Geia-The Way of Life
Title | Geia-The Way of Life PDF eBook |
Author | David N. Campbell |
Publisher | Lulu.com |
Pages | 76 |
Release | 2008 |
Genre | Religion |
ISBN | 1435706617 |
The alternative to the "Holy Books."
Enfolding Silence
Title | Enfolding Silence PDF eBook |
Author | Brett J. Esaki |
Publisher | Oxford University Press |
Pages | 281 |
Release | 2016-05-02 |
Genre | Religion |
ISBN | 0190251433 |
This book demonstrates how Japanese Americans have developed traditions of complex silences to survive historic moments of racial and religious oppression and how they continue to adapt these traditions today. Brett Esaki offers four case studies of Japanese American art-gardening, origami, jazz, and monuments-and examines how each artistic practice has responded to a historic moment of oppression. He finds that these artistic silences incorporate and convey obfuscated and hybridized religious ideas from Buddhism, Christianity, Confucianism, Shinto, indigenous religions, and contemporary spirituality. While silence is often thought of as the binary opposite and absence of sound, Esaki offers a theory of non-binary silence that articulates how multidimensional silences are formed and how they function. He argues that non-binary silences have allowed Japanese Americans to disguise, adapt, and innovate religious resources in order to negotiate racism and oppressive ideologies from both the United States and Japan. Drawing from the fields of religious studies, ethnic studies, theology, anthropology, art, music, history, and psychoanalysis, this book highlights the ways in which silence has been used to communicate the complex emotions of historical survival, religious experience, and artistic inspiration.

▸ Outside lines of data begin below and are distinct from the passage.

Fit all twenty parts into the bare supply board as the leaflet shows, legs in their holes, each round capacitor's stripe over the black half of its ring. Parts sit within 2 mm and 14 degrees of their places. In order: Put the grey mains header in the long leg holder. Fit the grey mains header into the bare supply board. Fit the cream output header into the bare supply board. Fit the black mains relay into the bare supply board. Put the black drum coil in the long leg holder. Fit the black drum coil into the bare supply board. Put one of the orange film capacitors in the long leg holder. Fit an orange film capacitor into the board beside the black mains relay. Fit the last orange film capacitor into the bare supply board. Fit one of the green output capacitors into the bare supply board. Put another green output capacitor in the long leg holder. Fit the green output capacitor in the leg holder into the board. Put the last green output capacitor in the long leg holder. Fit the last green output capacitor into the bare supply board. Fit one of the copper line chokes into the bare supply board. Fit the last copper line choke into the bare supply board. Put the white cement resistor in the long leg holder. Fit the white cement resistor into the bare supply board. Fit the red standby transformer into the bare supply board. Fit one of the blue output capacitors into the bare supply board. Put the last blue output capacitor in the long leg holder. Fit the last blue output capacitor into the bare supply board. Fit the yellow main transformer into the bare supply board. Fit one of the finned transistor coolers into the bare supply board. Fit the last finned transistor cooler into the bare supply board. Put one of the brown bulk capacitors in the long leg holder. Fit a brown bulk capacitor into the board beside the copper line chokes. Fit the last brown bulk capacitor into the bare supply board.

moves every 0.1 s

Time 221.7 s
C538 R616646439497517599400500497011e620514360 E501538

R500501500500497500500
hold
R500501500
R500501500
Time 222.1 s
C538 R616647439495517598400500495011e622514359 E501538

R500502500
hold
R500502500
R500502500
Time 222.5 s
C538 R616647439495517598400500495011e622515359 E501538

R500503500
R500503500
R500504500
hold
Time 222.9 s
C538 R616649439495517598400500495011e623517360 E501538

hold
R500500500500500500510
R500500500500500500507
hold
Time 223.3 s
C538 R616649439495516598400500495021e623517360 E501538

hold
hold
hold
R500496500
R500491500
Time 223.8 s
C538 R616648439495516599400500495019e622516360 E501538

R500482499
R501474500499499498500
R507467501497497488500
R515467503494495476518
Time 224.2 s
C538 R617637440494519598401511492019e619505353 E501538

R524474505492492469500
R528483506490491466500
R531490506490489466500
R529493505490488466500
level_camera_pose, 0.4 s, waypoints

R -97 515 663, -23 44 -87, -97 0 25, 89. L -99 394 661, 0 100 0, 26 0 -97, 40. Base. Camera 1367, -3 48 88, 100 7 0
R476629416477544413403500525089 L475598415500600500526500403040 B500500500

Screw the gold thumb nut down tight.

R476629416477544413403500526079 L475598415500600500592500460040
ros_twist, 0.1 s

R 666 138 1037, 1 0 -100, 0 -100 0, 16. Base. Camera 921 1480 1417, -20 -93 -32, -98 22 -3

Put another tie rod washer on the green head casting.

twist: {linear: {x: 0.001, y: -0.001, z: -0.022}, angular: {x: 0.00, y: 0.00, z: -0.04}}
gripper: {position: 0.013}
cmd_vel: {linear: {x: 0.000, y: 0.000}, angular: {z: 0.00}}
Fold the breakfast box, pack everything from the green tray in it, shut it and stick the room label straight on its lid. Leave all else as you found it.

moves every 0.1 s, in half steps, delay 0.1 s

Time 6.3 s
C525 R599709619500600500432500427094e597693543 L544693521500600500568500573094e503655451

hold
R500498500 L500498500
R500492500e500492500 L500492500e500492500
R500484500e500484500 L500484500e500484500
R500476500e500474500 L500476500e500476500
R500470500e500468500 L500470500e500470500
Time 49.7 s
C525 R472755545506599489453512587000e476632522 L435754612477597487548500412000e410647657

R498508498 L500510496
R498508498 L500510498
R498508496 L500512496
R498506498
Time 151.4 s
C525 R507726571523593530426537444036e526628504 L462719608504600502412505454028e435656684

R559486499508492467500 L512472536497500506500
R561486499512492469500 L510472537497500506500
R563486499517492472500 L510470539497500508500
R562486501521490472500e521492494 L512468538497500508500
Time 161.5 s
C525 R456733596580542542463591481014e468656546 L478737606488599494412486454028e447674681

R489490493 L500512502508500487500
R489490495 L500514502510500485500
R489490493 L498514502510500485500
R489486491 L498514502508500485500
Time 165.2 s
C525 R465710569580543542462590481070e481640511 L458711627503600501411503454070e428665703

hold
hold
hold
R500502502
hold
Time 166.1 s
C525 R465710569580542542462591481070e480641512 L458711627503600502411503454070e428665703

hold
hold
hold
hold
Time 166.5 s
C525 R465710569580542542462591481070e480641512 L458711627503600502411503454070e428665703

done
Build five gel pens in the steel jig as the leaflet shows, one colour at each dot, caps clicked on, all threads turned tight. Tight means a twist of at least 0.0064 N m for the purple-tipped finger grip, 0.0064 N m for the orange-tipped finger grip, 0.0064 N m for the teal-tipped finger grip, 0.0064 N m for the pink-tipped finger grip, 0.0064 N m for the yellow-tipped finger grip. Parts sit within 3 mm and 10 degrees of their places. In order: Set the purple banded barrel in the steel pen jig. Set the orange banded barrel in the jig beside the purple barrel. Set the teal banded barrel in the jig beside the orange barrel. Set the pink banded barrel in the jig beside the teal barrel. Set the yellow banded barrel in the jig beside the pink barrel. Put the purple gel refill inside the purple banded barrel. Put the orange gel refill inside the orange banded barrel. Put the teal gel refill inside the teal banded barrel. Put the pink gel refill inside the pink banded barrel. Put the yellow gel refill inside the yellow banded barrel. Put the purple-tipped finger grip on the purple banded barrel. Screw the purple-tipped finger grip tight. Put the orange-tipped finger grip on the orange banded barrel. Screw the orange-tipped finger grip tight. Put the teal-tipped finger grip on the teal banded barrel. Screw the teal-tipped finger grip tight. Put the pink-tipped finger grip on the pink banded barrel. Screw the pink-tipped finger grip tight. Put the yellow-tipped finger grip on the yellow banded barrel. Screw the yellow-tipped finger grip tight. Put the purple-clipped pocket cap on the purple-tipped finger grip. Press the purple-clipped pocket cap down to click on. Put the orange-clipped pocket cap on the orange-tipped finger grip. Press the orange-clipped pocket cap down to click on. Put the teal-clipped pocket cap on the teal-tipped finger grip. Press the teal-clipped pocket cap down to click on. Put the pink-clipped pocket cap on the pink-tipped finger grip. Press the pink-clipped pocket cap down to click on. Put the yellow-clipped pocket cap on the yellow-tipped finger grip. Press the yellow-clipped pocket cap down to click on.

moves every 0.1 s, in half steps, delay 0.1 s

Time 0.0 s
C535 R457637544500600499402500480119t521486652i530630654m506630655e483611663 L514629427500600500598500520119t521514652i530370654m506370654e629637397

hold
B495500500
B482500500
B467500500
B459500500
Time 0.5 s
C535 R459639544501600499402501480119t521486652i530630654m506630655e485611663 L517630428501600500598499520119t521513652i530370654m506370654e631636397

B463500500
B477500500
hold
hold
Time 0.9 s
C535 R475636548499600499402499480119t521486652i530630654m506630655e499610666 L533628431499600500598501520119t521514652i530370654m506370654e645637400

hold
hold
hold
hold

The Gay Marriage Generation
Title | The Gay Marriage Generation PDF eBook |
Author | Peter Hart-Brinson |
Publisher | NYU Press |
Pages | 195 |
Release | 2018-10-02 |
Genre | Social Science |
ISBN | 1479868094 |
The generational and social thinking changes that caused an unprecedented shift toward support for gay marriage How did gay marriage—something unimaginable two decades ago—come to feel inevitable to even its staunchest opponents? Drawing on over 95 interviews with two generations of Americans, as well as historical analysis and public opinion data, Peter Hart-Brinson argues that a fundamental shift in our understanding of homosexuality sparked the generational change that fueled gay marriage’s unprecedented rise. Hart-Brinson shows that the LGBTQ movement’s evolution and tactical responses to oppression caused Americans to reimagine what it means to be gay and what gay marriage would mean to society at large. While older generations grew up imagining gays and lesbians in terms of their behavior, younger generations came to understand them in terms of their identity. Over time, as the older generation and their ideas slowly passed away, they were replaced by a new generational culture that brought gay marriage to all fifty states. Through revealing interviews, Hart-Brinson explores how different age groups embrace, resist, and create society’s changing ideas about gay marriage. Religion, race, contact with gay people, and the power of love are all topics that weave in and out of these fascinating accounts, sometimes influencing opinions in surprising ways. The book captures a wide range of voices from diverse social backgrounds at a critical moment in the culture wars, right before the turn of the tide. The story of gay marriage’s rapid ascent offers profound insights about how the continuous remaking of the population through birth and death, mixed with our personal, biographical experiences of our shared history and culture, produces a society that is continually in flux and constantly reinventing itself anew. An intimate portrait of social change with national implications, The Gay Marriage Generation is a significant contribution to our understanding of what causes generational change and how gay marriage became the reality in the United States.